The erection of the statue was met with both praise and criticism. The Guardian reported that, during its short time on the plinth, the statue was mostly popular with passersby in Bristol. A group was reported gathering in objection to the statue, while others took photos, or took the knee. Booker Prize-winning author Bernardine Evaristo described it as "demonstrable commitment to the cause of Black Lives Matter in that it shows active allyship" and addressed the lack of public statues of black women in the UK.

In his Daily Telegraph review, art critic Alastair Sooke interpreted the erection of the sculpture as "a vainglorious stunt". The sculptor Thomas J. Price described the work as a "PR stunt and con", suggesting that it was about Quinn profiting himself. Price said: "a genuine example of allyship could have been to give the financial support and production facilities required for a young, local, Black artist to make the temporary replacement. This would have positioned Black voices into a genuinely powerful position to reclaim their history in an authentic way. Instead, a moment of social change that should have been about bringing equality and real opportunities to Black people has been hijacked."

Charlotte Jansen, writing for Elephant Magazine, noted Quinn’s previous lack of interest in the themes of racism, colonialism and black history in Britain and that he had proved a lack of understanding of systemic racism by taking up space and centering himself in the narrative around the Colston Plinth.

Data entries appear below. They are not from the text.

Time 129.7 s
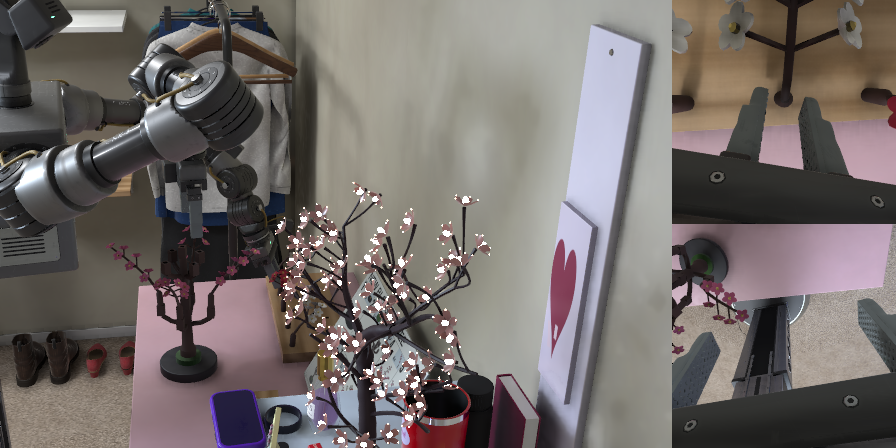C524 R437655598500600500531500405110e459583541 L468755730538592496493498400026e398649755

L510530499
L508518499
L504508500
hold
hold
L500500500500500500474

In an article for Art Review, Kadish Morris suggested that Quinn and Reid’s use of the term ‘collaboration’ to describe the work could serve as a loophole for the artist to avoid the charge of exploitation. Morris writes: "It’s easy to be enchanted by visibility, but quick-fix reactionary gestures are flimsy grounds to fight antiblackness upon. Sculptures created by white men that bypass democratic processes (for which activists in Bristol have campaigned, for too long) are not the kinds of radical justice we need to see in the arts and culture sector."